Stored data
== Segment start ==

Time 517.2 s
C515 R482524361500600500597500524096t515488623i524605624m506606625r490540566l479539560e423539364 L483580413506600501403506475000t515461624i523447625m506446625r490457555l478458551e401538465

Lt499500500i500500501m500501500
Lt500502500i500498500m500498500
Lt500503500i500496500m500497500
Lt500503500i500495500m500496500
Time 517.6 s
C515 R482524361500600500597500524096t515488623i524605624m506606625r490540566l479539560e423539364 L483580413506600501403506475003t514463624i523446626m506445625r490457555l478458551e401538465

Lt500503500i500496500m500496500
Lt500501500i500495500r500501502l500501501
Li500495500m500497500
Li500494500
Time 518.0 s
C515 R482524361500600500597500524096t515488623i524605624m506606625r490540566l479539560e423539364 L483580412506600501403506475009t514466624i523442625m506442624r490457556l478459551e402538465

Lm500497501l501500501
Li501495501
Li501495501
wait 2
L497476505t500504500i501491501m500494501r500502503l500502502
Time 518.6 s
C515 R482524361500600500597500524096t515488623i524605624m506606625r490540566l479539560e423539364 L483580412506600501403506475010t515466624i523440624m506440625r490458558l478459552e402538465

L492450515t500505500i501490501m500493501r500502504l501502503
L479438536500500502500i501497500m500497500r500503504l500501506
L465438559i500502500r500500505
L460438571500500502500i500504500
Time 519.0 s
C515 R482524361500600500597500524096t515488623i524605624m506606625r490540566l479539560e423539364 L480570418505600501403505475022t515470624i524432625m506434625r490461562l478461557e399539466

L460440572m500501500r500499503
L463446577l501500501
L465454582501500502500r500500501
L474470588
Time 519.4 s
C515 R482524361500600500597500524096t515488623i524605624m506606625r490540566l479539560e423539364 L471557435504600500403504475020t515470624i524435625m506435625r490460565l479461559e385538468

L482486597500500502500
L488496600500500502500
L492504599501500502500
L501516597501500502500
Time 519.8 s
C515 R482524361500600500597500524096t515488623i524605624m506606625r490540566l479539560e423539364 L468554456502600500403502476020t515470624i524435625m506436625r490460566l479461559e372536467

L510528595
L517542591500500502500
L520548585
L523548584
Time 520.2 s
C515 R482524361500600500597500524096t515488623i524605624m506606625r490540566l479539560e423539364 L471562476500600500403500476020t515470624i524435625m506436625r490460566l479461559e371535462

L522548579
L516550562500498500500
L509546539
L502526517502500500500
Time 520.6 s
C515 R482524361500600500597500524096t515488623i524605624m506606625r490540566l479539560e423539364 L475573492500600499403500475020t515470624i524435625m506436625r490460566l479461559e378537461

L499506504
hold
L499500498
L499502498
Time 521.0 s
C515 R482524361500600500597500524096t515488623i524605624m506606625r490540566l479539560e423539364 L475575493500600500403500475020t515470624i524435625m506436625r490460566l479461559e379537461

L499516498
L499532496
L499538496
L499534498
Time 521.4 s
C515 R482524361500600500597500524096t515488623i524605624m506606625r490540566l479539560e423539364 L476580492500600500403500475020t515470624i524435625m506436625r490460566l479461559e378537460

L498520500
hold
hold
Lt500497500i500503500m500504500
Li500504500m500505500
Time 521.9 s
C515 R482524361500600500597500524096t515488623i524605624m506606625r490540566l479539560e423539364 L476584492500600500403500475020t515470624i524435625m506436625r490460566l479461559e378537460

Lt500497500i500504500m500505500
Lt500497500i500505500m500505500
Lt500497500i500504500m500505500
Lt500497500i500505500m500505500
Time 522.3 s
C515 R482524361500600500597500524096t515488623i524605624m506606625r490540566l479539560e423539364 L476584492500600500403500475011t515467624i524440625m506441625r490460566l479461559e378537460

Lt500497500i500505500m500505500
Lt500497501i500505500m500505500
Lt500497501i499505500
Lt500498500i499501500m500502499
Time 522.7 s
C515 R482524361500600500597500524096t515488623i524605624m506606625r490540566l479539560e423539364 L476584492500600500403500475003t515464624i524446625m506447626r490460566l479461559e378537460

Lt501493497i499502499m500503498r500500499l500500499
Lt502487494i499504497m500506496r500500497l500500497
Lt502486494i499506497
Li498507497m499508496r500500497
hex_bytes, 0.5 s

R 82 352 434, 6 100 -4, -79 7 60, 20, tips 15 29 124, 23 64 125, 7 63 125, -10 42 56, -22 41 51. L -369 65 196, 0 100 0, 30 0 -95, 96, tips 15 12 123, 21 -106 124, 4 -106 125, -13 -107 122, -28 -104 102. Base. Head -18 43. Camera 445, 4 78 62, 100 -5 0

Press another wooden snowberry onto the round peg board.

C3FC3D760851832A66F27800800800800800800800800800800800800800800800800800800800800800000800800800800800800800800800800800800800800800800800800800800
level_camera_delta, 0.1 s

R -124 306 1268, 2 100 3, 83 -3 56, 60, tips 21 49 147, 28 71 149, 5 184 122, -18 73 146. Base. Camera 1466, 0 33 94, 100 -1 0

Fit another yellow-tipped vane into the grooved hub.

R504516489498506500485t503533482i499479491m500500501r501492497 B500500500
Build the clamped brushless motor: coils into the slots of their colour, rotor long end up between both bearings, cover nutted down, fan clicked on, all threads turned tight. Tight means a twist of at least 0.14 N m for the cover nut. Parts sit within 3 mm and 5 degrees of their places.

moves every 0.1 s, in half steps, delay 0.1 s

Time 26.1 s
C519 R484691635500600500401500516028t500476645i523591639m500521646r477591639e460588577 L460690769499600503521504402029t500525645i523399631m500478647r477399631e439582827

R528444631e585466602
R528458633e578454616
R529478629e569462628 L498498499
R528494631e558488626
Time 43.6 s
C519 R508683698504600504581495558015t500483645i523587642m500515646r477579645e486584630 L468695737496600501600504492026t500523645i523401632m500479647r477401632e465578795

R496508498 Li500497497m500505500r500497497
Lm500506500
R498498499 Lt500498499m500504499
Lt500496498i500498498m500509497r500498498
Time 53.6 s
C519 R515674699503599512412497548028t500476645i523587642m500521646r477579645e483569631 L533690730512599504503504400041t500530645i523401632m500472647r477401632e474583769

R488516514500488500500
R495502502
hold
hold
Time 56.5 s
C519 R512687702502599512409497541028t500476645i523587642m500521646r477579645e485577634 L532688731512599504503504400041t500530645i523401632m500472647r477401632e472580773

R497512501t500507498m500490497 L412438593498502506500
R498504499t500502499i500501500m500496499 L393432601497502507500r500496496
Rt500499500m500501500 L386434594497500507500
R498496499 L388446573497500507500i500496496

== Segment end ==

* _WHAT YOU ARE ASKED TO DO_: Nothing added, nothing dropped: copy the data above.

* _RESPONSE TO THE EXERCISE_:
Time 517.2 s
C515 R482524361500600500597500524096t515488623i524605624m506606625r490540566l479539560e423539364 L483580413506600501403506475000t515461624i523447625m506446625r490457555l478458551e401538465

Lt499500500i500500501m500501500
Lt500502500i500498500m500498500
Lt500503500i500496500m500497500
Lt500503500i500495500m500496500
Time 517.6 s
C515 R482524361500600500597500524096t515488623i524605624m506606625r490540566l479539560e423539364 L483580413506600501403506475003t514463624i523446626m506445625r490457555l478458551e401538465

Lt500503500i500496500m500496500
Lt500501500i500495500r500501502l500501501
Li500495500m500497500
Li500494500
Time 518.0 s
C515 R482524361500600500597500524096t515488623i524605624m506606625r490540566l479539560e423539364 L483580412506600501403506475009t514466624i523442625m506442624r490457556l478459551e402538465

Lm500497501l501500501
Li501495501
Li501495501
wait 2
L497476505t500504500i501491501m500494501r500502503l500502502
Time 518.6 s
C515 R482524361500600500597500524096t515488623i524605624m506606625r490540566l479539560e423539364 L483580412506600501403506475010t515466624i523440624m506440625r490458558l478459552e402538465

L492450515t500505500i501490501m500493501r500502504l501502503
L479438536500500502500i501497500m500497500r500503504l500501506
L465438559i500502500r500500505
L460438571500500502500i500504500
Time 519.0 s
C515 R482524361500600500597500524096t515488623i524605624m506606625r490540566l479539560e423539364 L480570418505600501403505475022t515470624i524432625m506434625r490461562l478461557e399539466

L460440572m500501500r500499503
L463446577l501500501
L465454582501500502500r500500501
L474470588
Time 519.4 s
C515 R482524361500600500597500524096t515488623i524605624m506606625r490540566l479539560e423539364 L471557435504600500403504475020t515470624i524435625m506435625r490460565l479461559e385538468

L482486597500500502500
L488496600500500502500
L492504599501500502500
L501516597501500502500
Time 519.8 s
C515 R482524361500600500597500524096t515488623i524605624m506606625r490540566l479539560e423539364 L468554456502600500403502476020t515470624i524435625m506436625r490460566l479461559e372536467

L510528595
L517542591500500502500
L520548585
L523548584
Time 520.2 s
C515 R482524361500600500597500524096t515488623i524605624m506606625r490540566l479539560e423539364 L471562476500600500403500476020t515470624i524435625m506436625r490460566l479461559e371535462

L522548579
L516550562500498500500
L509546539
L502526517502500500500
Time 520.6 s
C515 R482524361500600500597500524096t515488623i524605624m506606625r490540566l479539560e423539364 L475573492500600499403500475020t515470624i524435625m506436625r490460566l479461559e378537461

L499506504
hold
L499500498
L499502498
Time 521.0 s
C515 R482524361500600500597500524096t515488623i524605624m506606625r490540566l479539560e423539364 L475575493500600500403500475020t515470624i524435625m506436625r490460566l479461559e379537461

L499516498
L499532496
L499538496
L499534498
Time 521.4 s
C515 R482524361500600500597500524096t515488623i524605624m506606625r490540566l479539560e423539364 L476580492500600500403500475020t515470624i524435625m506436625r490460566l479461559e378537460

L498520500
hold
hold
Lt500497500i500503500m500504500
Li500504500m500505500
Time 521.9 s
C515 R482524361500600500597500524096t515488623i524605624m506606625r490540566l479539560e423539364 L476584492500600500403500475020t515470624i524435625m506436625r490460566l479461559e378537460

Lt500497500i500504500m500505500
Lt500497500i500505500m500505500
Lt500497500i500504500m500505500
Lt500497500i500505500m500505500
Time 522.3 s
C515 R482524361500600500597500524096t515488623i524605624m506606625r490540566l479539560e423539364 L476584492500600500403500475011t515467624i524440625m506441625r490460566l479461559e378537460

Lt500497500i500505500m500505500
Lt500497501i500505500m500505500
Lt500497501i499505500
Lt500498500i499501500m500502499
Time 522.7 s
C515 R482524361500600500597500524096t515488623i524605624m506606625r490540566l479539560e423539364 L476584492500600500403500475003t515464624i524446625m506447626r490460566l479461559e378537460

Lt501493497i499502499m500503498r500500499l500500499
Lt502487494i499504497m500506496r500500497l500500497
Lt502486494i499506497
Li498507497m499508496r500500497
hex_bytes, 0.5 s

R 82 352 434, 6 100 -4, -79 7 60, 20, tips 15 29 124, 23 64 125, 7 63 125, -10 42 56, -22 41 51. L -369 65 196, 0 100 0, 30 0 -95, 96, tips 15 12 123, 21 -106 124, 4 -106 125, -13 -107 122, -28 -104 102. Base. Head -18 43. Camera 445, 4 78 62, 100 -5 0

Press another wooden snowberry onto the round peg board.

C3FC3D760851832A66F27800800800800800800800800800800800800800800800800800800800800800000800800800800800800800800800800800800800800800800800800800800
level_camera_delta, 0.1 s

R -124 306 1268, 2 100 3, 83 -3 56, 60, tips 21 49 147, 28 71 149, 5 184 122, -18 73 146. Base. Camera 1466, 0 33 94, 100 -1 0

Fit another yellow-tipped vane into the grooved hub.

R504516489498506500485t503533482i499479491m500500501r501492497 B500500500
Build the clamped brushless motor: coils into the slots of their colour, rotor long end up between both bearings, cover nutted down, fan clicked on, all threads turned tight. Tight means a twist of at least 0.14 N m for the cover nut. Parts sit within 3 mm and 5 degrees of their places.

moves every 0.1 s, in half steps, delay 0.1 s

Time 26.1 s
C519 R484691635500600500401500516028t500476645i523591639m500521646r477591639e460588577 L460690769499600503521504402029t500525645i523399631m500478647r477399631e439582827

R528444631e585466602
R528458633e578454616
R529478629e569462628 L498498499
R528494631e558488626
Time 43.6 s
C519 R508683698504600504581495558015t500483645i523587642m500515646r477579645e486584630 L468695737496600501600504492026t500523645i523401632m500479647r477401632e465578795

R496508498 Li500497497m500505500r500497497
Lm500506500
R498498499 Lt500498499m500504499
Lt500496498i500498498m500509497r500498498
Time 53.6 s
C519 R515674699503599512412497548028t500476645i523587642m500521646r477579645e483569631 L533690730512599504503504400041t500530645i523401632m500472647r477401632e474583769

R488516514500488500500
R495502502
hold
hold
Time 56.5 s
C519 R512687702502599512409497541028t500476645i523587642m500521646r477579645e485577634 L532688731512599504503504400041t500530645i523401632m500472647r477401632e472580773

R497512501t500507498m500490497 L412438593498502506500
R498504499t500502499i500501500m500496499 L393432601497502507500r500496496
Rt500499500m500501500 L386434594497500507500
R498496499 L388446573497500507500i500496496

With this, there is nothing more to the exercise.